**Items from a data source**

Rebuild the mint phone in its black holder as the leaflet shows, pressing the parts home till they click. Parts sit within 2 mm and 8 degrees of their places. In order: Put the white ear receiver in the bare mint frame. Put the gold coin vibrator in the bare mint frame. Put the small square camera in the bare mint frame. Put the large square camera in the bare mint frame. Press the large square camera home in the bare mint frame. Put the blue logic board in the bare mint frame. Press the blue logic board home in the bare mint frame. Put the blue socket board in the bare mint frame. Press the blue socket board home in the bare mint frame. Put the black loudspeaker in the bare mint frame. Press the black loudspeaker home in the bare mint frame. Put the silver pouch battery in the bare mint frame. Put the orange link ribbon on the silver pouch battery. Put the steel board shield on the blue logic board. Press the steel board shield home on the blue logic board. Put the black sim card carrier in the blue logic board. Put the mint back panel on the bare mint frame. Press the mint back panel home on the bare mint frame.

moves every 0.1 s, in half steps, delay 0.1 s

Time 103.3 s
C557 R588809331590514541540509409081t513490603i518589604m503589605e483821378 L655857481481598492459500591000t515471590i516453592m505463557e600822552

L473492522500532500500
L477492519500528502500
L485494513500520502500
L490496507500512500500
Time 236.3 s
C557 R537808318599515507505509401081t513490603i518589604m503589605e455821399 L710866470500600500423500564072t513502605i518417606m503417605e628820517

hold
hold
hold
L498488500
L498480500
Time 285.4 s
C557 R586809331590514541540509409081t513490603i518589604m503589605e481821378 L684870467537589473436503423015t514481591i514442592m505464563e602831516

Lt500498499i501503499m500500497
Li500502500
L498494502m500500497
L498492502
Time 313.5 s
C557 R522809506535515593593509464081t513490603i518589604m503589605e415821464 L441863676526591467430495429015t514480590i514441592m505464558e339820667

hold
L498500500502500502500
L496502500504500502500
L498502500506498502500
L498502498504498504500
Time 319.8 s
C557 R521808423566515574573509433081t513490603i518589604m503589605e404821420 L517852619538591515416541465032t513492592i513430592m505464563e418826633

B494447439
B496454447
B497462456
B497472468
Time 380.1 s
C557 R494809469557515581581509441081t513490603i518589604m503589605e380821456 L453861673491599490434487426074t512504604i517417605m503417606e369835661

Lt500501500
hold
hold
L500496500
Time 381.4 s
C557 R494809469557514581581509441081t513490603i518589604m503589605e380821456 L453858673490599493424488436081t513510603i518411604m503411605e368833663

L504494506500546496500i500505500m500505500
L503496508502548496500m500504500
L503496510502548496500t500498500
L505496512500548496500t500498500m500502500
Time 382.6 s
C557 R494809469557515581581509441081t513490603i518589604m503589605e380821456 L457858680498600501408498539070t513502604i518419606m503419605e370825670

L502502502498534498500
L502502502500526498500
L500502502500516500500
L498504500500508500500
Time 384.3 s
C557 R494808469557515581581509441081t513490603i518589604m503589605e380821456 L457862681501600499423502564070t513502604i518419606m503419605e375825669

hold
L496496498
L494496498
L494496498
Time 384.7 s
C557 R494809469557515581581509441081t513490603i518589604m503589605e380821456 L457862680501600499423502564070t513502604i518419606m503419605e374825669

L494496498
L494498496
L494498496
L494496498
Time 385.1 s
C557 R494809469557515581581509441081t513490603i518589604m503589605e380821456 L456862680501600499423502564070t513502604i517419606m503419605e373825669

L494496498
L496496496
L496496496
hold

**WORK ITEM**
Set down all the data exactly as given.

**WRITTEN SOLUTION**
Rebuild the mint phone in its black holder as the leaflet shows, pressing the parts home till they click. Parts sit within 2 mm and 8 degrees of their places. In order: Put the white ear receiver in the bare mint frame. Put the gold coin vibrator in the bare mint frame. Put the small square camera in the bare mint frame. Put the large square camera in the bare mint frame. Press the large square camera home in the bare mint frame. Put the blue logic board in the bare mint frame. Press the blue logic board home in the bare mint frame. Put the blue socket board in the bare mint frame. Press the blue socket board home in the bare mint frame. Put the black loudspeaker in the bare mint frame. Press the black loudspeaker home in the bare mint frame. Put the silver pouch battery in the bare mint frame. Put the orange link ribbon on the silver pouch battery. Put the steel board shield on the blue logic board. Press the steel board shield home on the blue logic board. Put the black sim card carrier in the blue logic board. Put the mint back panel on the bare mint frame. Press the mint back panel home on the bare mint frame.

moves every 0.1 s, in half steps, delay 0.1 s

Time 103.3 s
C557 R588809331590514541540509409081t513490603i518589604m503589605e483821378 L655857481481598492459500591000t515471590i516453592m505463557e600822552

L473492522500532500500
L477492519500528502500
L485494513500520502500
L490496507500512500500
Time 236.3 s
C557 R537808318599515507505509401081t513490603i518589604m503589605e455821399 L710866470500600500423500564072t513502605i518417606m503417605e628820517

hold
hold
hold
L498488500
L498480500
Time 285.4 s
C557 R586809331590514541540509409081t513490603i518589604m503589605e481821378 L684870467537589473436503423015t514481591i514442592m505464563e602831516

Lt500498499i501503499m500500497
Li500502500
L498494502m500500497
L498492502
Time 313.5 s
C557 R522809506535515593593509464081t513490603i518589604m503589605e415821464 L441863676526591467430495429015t514480590i514441592m505464558e339820667

hold
L498500500502500502500
L496502500504500502500
L498502500506498502500
L498502498504498504500
Time 319.8 s
C557 R521808423566515574573509433081t513490603i518589604m503589605e404821420 L517852619538591515416541465032t513492592i513430592m505464563e418826633

B494447439
B496454447
B497462456
B497472468
Time 380.1 s
C557 R494809469557515581581509441081t513490603i518589604m503589605e380821456 L453861673491599490434487426074t512504604i517417605m503417606e369835661

Lt500501500
hold
hold
L500496500
Time 381.4 s
C557 R494809469557514581581509441081t513490603i518589604m503589605e380821456 L453858673490599493424488436081t513510603i518411604m503411605e368833663

L504494506500546496500i500505500m500505500
L503496508502548496500m500504500
L503496510502548496500t500498500
L505496512500548496500t500498500m500502500
Time 382.6 s
C557 R494809469557515581581509441081t513490603i518589604m503589605e380821456 L457858680498600501408498539070t513502604i518419606m503419605e370825670

L502502502498534498500
L502502502500526498500
L500502502500516500500
L498504500500508500500
Time 384.3 s
C557 R494808469557515581581509441081t513490603i518589604m503589605e380821456 L457862681501600499423502564070t513502604i518419606m503419605e375825669

hold
L496496498
L494496498
L494496498
Time 384.7 s
C557 R494809469557515581581509441081t513490603i518589604m503589605e380821456 L457862680501600499423502564070t513502604i518419606m503419605e374825669

L494496498
L494498496
L494498496
L494496498
Time 385.1 s
C557 R494809469557515581581509441081t513490603i518589604m503589605e380821456 L456862680501600499423502564070t513502604i517419606m503419605e373825669

L494496498
L496496496
L496496496
hold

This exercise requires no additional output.